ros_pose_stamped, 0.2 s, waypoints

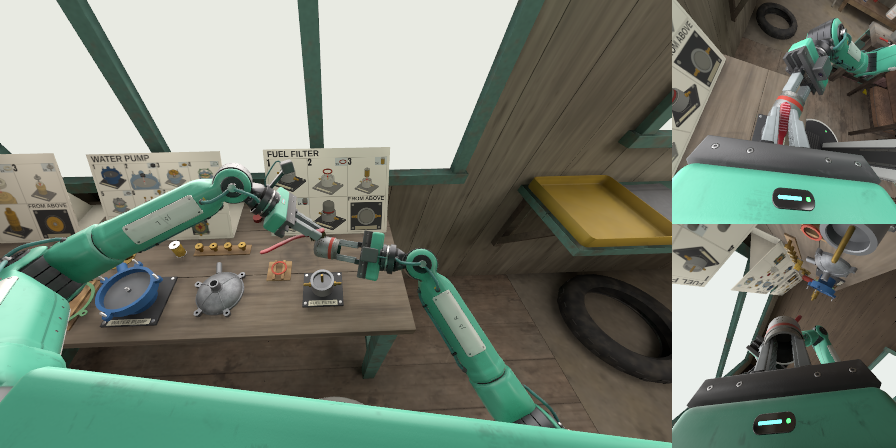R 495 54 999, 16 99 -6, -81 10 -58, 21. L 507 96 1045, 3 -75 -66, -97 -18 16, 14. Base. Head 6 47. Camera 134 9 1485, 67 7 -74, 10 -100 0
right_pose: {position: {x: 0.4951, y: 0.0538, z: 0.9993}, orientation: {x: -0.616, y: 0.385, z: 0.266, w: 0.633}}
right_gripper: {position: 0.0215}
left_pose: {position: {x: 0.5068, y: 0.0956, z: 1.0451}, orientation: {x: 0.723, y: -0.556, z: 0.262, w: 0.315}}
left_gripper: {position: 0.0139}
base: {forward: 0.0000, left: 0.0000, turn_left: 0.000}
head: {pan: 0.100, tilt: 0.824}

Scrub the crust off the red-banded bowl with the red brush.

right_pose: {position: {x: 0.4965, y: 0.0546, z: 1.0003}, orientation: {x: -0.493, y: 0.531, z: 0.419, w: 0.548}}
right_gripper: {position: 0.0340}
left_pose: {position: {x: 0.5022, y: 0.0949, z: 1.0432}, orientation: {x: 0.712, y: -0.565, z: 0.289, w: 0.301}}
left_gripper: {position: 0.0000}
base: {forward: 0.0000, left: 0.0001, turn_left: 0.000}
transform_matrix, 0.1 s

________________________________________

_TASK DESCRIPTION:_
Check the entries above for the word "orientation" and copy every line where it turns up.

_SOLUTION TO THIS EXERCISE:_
right_pose: {position: {x: 0.4951, y: 0.0538, z: 0.9993}, orientation: {x: -0.616, y: 0.385, z: 0.266, w: 0.633}}
left_pose: {position: {x: 0.5068, y: 0.0956, z: 1.0451}, orientation: {x: 0.723, y: -0.556, z: 0.262, w: 0.315}}
right_pose: {position: {x: 0.4965, y: 0.0546, z: 1.0003}, orientation: {x: -0.493, y: 0.531, z: 0.419, w: 0.548}}
left_pose: {position: {x: 0.5022, y: 0.0949, z: 1.0432}, orientation: {x: 0.712, y: -0.565, z: 0.289, w: 0.301}}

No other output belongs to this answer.